What do you call a group of teenagers who are learning to surf in high school? A wave of knowledge.


Why was the biology teacher so bad at jokes? Because he never had good comedy stem.


What did the math teacher say about the quadratic formula? It’s much easier to do if you don’t spell it with a Q.


Why did the music teacher get fired? Because he lost his composure and said his students had no rhythm.


What did the English teacher say when the students failed the grammar test? You guys just don’t have any punctuation.

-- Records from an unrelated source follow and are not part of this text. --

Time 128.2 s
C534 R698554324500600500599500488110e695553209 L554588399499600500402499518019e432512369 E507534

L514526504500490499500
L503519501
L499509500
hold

Why did the history teacher make his students act out the French Revolution? He wanted them to learn hands-on how to lose their heads.


What do you call a teacher who only teaches about inventions? A professor of add-vancement.


How do you make a biology teacher laugh? Just tell them you love to study plant genetics because it’s in your pea-nal system.


Why did the math teacher prefer dogs over cats? Because he said they were more calculating.


What does one algebraic expression say to the other expression? I think you are well-equated.


Why did the art teacher want to paint a mural of a giant eraser on the wall? Because he said it would be an eye-catching display for rub-outs.


Up to You!

So you’ve made it to the end of our 50+ secondary school jokes post!

Hopefully, you found some of these jokes relatable or even had a laugh or two.

From detention to cafeteria food, secondary school can definitely bring about some memorable moments.

But remember, as much as we like to poke fun, these years helped shape who we are today.

So next time you’re reminiscing about your time in secondary school, don’t forget to crack a joke or two and keep those funny memories alive!

Until then, study hard, but don’t forget to have a good laugh every once in a while.